Come coach a volte abbiamo clienti che ci servono su un piatto d’argento dei comportamenti che noi troviamo difficili da digerire. Io ne ho fatto personale esperienza quando mi sono trovata di fronte un cliente che mi irritava anche solo sentendo il suo tono di voce. Dopo le prime due sessioni ho mollato, e accompagnata da un senso di frustrazione profonda, con grande fatica, devo ammetterlo, ho cominciato a farmi delle domande. Per prima cosa mi sono chiesta: Qual è il bisogno insoddisfatto che c’è dietro quel comportamento? Cosa fa risuonare in me quel bisogno? Cosa mi sta dicendo? È anche un mio bisogno che mi sto negando? Queste domande mi hanno aiutato a capire molto sul perché gli atteggiamenti del mio coachee mi infastidivano.  Confrontandomi con le colleghe e i colleghi della Live Class, è emerso che lasciavano comunque parte della responsabilità all’altro, ne prendo atto, ma in quel momento se non fossi passata per quelle domande, che hanno facilitato la comprensione di alcuni aspetti di me stessa che non volevo affrontare, non ce l’avrei fatta. Solo così ho potuto richiamare dopo qualche tempo il cliente e fissare una nuova sessione.  

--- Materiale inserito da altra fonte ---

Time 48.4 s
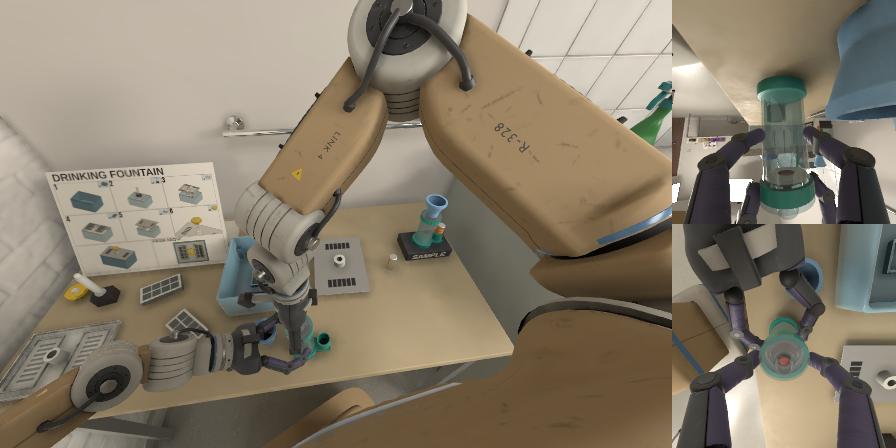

Ho, inoltre, compreso che ogni volta che le mie reazioni emotive sono così forti da portarmi a dire “quella persona proprio non la sopporto!” dovrebbe essere un campanello d’allarme che mi avvisa che mi sto nascondendo qualcosa e mi sto proteggendo da qualcosa. In psicologia vengono chiamate “proiezioni” e sono definite dei meccanismi di difesa che ci consentono di eliminare dalla nostra parte conscia, le cose che reputiamo inaccettabili. Se il meccanismo è di difesa, da cosa dovremmo proteggerci?  Le proiezioni ci consentono di trasferire sugli altri le parti di cui non siamo consapevoli e quindi nel momento in cui arriva il nostro giudizio lapidario su chi abbiamo davanti, di fatto stiamo giudicando noi stessi. Quindi ci stiamo proteggendo anche da quel famoso giudice interiore che avevamo incontrato in un’altra delle Live Class. E dalla nostra ombra, dalla nostra parte più nascosta che il solo pensare di poterla giudicare, fa venire i brividi. 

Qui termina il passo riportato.